The chain I worked for brought on some of the current problems it has due to its own actions.

A few years ago, they bought out a chain that had been sucessful and around in California for a long time.

They weren't content to just reorganizing the backroom management and distribution channels to conform to their own practices, which is a sensible step when merging two different entities.

They went further and turned all the old chain stores into their own chain name.

The consumer base, which was used to a certain level of service from the old chain, went to other stores to get what they wanted, instead of going to the 'new' store in their area.

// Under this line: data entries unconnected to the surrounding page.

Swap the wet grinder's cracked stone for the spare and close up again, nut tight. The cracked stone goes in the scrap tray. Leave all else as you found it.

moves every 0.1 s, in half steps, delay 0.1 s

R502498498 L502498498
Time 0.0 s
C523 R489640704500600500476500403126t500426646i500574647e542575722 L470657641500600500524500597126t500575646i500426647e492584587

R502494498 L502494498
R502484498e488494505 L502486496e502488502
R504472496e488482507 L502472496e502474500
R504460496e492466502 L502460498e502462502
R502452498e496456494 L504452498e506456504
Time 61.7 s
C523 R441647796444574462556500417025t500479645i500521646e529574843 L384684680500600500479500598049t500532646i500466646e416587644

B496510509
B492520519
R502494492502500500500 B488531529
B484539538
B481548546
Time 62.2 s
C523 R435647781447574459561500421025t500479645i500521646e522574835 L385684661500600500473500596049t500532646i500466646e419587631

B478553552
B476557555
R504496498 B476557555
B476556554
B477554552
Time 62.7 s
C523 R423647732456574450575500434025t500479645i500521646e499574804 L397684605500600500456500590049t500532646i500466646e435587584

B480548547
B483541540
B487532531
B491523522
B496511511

The chain previously announced before the merger that they expected pricing to improve, because of the 'economies of scale' to be expected from the increased number of outlets they would have.

Because of the loss of customers who went to the old chain, this never materialized.

Management usually profits from good decisions, and expects the workers to shoulder any burdens due to their bad ones.

Posted by: Dark Avenger at November 4, 2003 12:20 PM | PERMALINK

Safeway is anti-semitic? Huh? They don't carry Hebrew National, or what?

Posted by: Bernard Yomtov at November 4, 2003 02:00 PM | PERMALINK

I think I can explain part of why many ordinary non-union Americans have a hard time siding with labor unions. Unfortunately, many of the big union stories have to do with the NFL, NBA, and MLB. Millionaires. Unfortunately, unions of all stripes stick together, and you'll never see the grocery workers union or the auto workers union criticize the players' unions...even as the millionaire players drive around in their foreign cars.